Ils ont des châteaux ronds

Ils ont des châteaux ronds, vive la Bourgogne !
Ils ont des châteaux ronds, viva Bourguignons !

A l’aurore un dais bas, liquéfié par la bruine,
Envahit la prairie revêtue d’ivraies folles
Où des lièvres taquins au sous-bois batifolent
Se cachant, çà et là, parmi de tristes ruines.

Ils ont des châteaux ronds, vive la Bourgogne !
Ils ont des châteaux ronds, viva Bourguignons !

De ces palais si fiers, où des seigneurs vécurent,
Il ne reste que tours lacérées et vaincues,
Révélant un passé que le présent abjure
Pour avoir été beaux, fastueux et cossus.

Ils ont des châteaux ronds, vive la Bourgogne !
Ils ont des châteaux ronds, viva Bourguignons !

Quelques murs chancelants qu’aucun elfe, jamais,
Ne vient troubler le soir quand hulule les ducs.
Tous les ors de jadis qui ont fui sous le stuc
N’attisent plus d’on-dit… même la nuit se tait.

Ils ont des châteaux ronds, vive la Bourgogne !
Ils ont des châteaux ronds, viva Bourguignons !

Dans ces vieux châteaux forts, tout en haut des collines,
Je n’ai rien retrouvé qu’une vieille oriflamme,
Ni le vin de jadis, ni douce Colombine
Qui se cherchait un Prince pour réchauffer son âme.

Ils ont des châteaux ronds, vive la Bourgogne !
Ils ont des châteaux ronds, viva Bourguignons !

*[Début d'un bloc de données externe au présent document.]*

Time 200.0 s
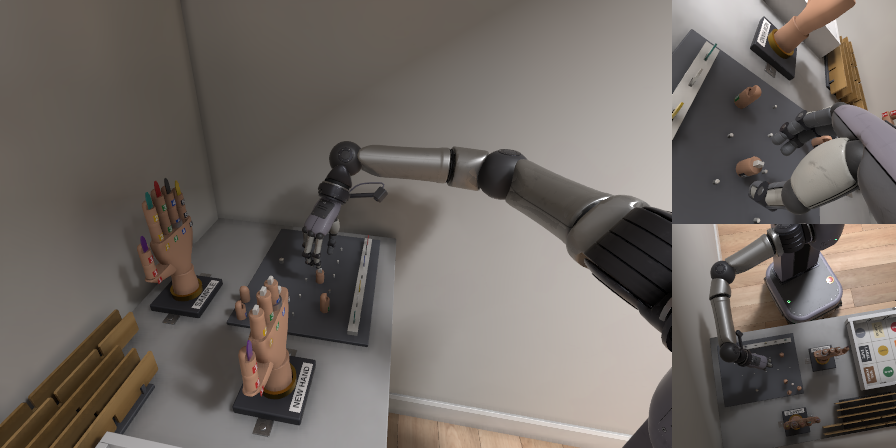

Egarée dans ces lieux délaissés, j’ai erré,
Empruntant des couloirs, souterrains et dédales,
De donjons insensés, en profonds escaliers ;
Un étendard gisait disloqué sur les dalles.

Ils ont des châteaux ronds, vive la Bourgogne !
Ils ont des châteaux ronds, viva Bourguignons !

Si je n’ai rien trouvé pour écrire au grimoire,
Je me suis enivrée au vin de poésie,
Cette poussière bleue qui sertit ma mémoire,
Tout comme l’araignée fait sa tapisserie.

Ils ont des châteaux ronds, vive la Bourgogne !
Ils ont des châteaux ronds, viva Bourguignons !

Des centaines de nuits j’ai marché au hasard
Dans cette obscurité aux parois descellées
Qui laissaient faufiler juste un rayon blafard,
Entre les trous de tir, de soleil égaré.

Ils ont des châteaux ronds, vive la Bourgogne !
Ils ont des châteaux ronds, viva Bourguignons !

« Mais que fais-tu donc là ? » M’invectiva le ciel.
« Que cherches-tu ici en ce lieu vaste et froid ?
Si sa rotondité lui donne bon alois
Pourtant, tout son savoir n’est plus qu’artificiel ! »

Ils ont des châteaux ronds, vive la Bourgogne !
Ils ont des châteaux ronds, viva Bourguignons !

Aux portes du matin, le château disparut,
Plus de murs délabrés, ni donjon gigantesque,
Dans un frémissement c’est alors qu’apparut
Vêtu d’un manteau blanc d’allant chevaleresque,

Un prince aux yeux de jais qui se pencha vers moi
- Il se tenait debout là dessous le grand chêne -
Et d’un geste galant m’effleurant de ses doigts,
Caressa mon poignet comme à un’ souveraine.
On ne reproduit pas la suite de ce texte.